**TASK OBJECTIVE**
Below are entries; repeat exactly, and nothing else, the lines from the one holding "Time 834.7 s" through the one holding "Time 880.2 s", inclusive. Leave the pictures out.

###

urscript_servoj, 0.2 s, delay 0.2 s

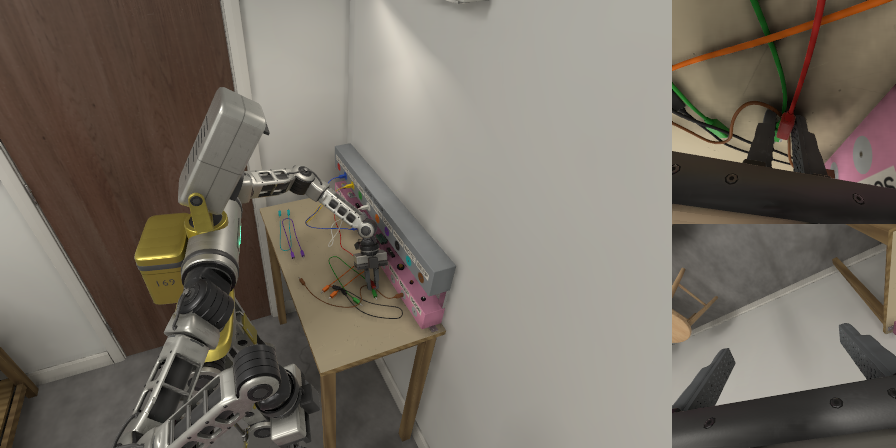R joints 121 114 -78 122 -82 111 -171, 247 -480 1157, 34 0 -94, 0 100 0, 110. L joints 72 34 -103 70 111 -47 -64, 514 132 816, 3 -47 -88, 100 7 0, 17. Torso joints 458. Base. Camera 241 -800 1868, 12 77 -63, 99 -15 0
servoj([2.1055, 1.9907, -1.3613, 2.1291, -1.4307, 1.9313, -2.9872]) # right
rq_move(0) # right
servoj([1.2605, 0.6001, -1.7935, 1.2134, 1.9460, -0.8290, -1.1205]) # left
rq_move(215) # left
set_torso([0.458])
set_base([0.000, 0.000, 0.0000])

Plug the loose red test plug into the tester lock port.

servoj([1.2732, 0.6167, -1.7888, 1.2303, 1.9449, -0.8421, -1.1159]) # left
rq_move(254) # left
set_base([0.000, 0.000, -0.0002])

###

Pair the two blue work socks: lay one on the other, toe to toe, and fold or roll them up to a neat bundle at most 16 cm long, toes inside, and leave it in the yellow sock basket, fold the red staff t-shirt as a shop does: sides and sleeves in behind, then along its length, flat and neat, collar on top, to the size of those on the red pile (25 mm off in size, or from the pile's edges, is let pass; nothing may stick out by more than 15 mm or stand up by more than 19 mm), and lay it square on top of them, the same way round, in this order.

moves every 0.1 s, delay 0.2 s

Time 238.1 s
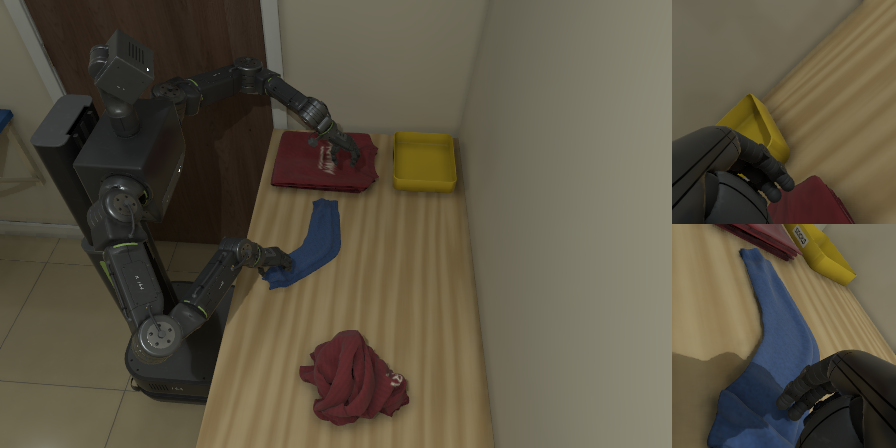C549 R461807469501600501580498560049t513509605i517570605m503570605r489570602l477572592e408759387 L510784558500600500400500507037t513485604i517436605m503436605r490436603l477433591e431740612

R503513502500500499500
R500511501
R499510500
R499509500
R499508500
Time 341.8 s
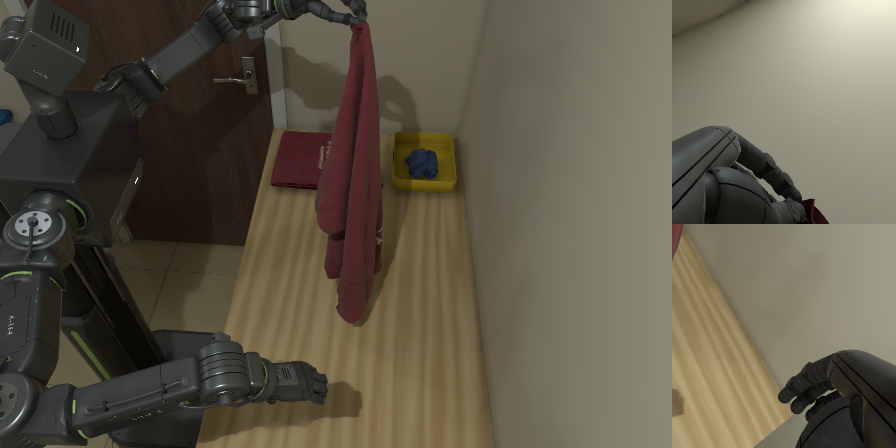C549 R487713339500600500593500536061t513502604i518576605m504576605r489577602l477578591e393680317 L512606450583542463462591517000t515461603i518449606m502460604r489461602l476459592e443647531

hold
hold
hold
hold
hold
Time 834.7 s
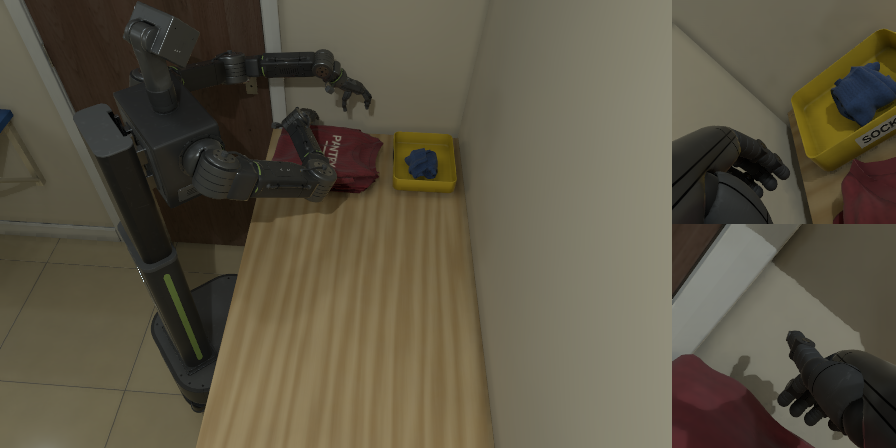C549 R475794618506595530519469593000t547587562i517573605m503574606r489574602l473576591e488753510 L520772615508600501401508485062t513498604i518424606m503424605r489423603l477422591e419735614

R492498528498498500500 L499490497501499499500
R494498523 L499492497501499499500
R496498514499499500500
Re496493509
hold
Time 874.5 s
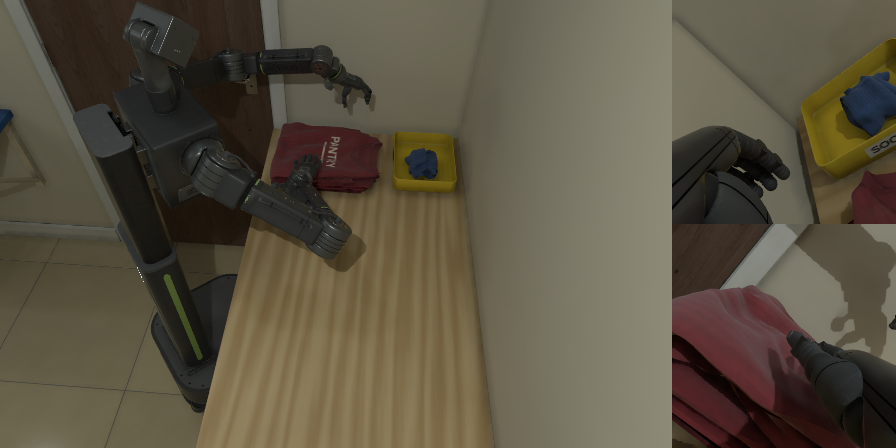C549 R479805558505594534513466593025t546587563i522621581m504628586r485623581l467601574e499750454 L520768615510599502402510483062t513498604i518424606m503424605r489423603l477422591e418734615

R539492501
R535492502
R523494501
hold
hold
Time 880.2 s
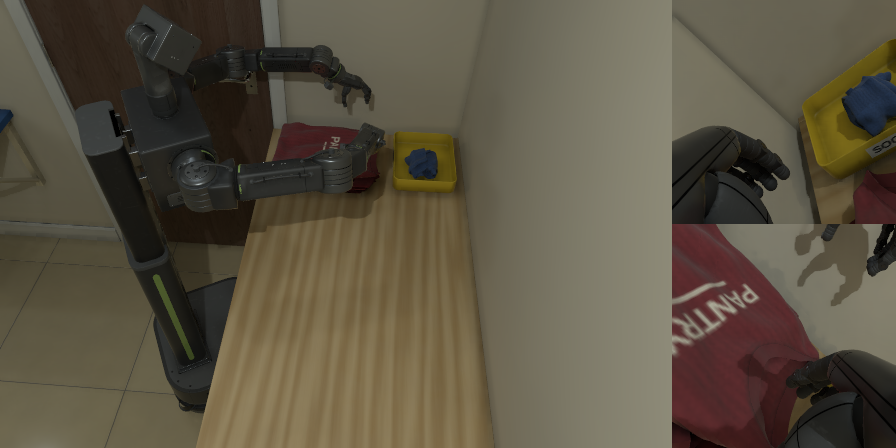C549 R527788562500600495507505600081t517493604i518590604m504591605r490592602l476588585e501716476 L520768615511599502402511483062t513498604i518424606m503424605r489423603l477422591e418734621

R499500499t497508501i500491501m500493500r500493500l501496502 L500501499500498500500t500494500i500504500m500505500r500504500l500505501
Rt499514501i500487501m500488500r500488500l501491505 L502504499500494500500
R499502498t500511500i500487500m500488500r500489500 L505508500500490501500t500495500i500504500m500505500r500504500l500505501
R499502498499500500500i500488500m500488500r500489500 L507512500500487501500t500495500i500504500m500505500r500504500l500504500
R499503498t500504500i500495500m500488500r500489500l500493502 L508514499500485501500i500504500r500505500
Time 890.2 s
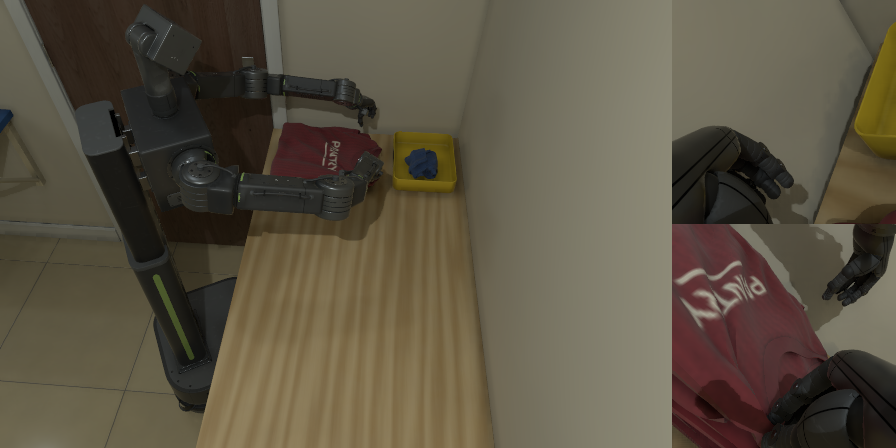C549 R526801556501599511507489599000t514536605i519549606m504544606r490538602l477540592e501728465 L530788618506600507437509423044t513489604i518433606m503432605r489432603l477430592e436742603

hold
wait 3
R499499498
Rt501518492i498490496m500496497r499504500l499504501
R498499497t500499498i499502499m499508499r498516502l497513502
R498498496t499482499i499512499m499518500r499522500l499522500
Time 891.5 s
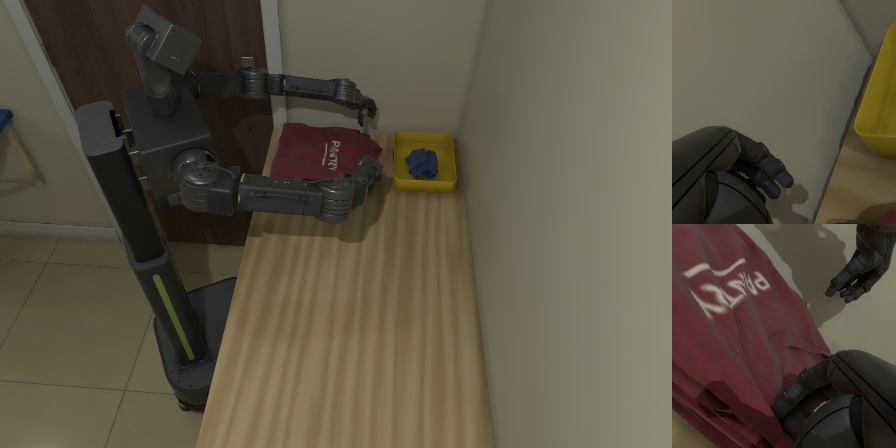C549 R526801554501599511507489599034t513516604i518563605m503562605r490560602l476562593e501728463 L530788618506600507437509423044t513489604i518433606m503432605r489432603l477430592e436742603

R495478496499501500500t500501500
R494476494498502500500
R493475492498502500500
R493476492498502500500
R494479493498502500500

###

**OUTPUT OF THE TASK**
Time 834.7 s
C549 R475794618506595530519469593000t547587562i517573605m503574606r489574602l473576591e488753510 L520772615508600501401508485062t513498604i518424606m503424605r489423603l477422591e419735614

R492498528498498500500 L499490497501499499500
R494498523 L499492497501499499500
R496498514499499500500
Re496493509
hold
Time 874.5 s
C549 R479805558505594534513466593025t546587563i522621581m504628586r485623581l467601574e499750454 L520768615510599502402510483062t513498604i518424606m503424605r489423603l477422591e418734615

R539492501
R535492502
R523494501
hold
hold
Time 880.2 s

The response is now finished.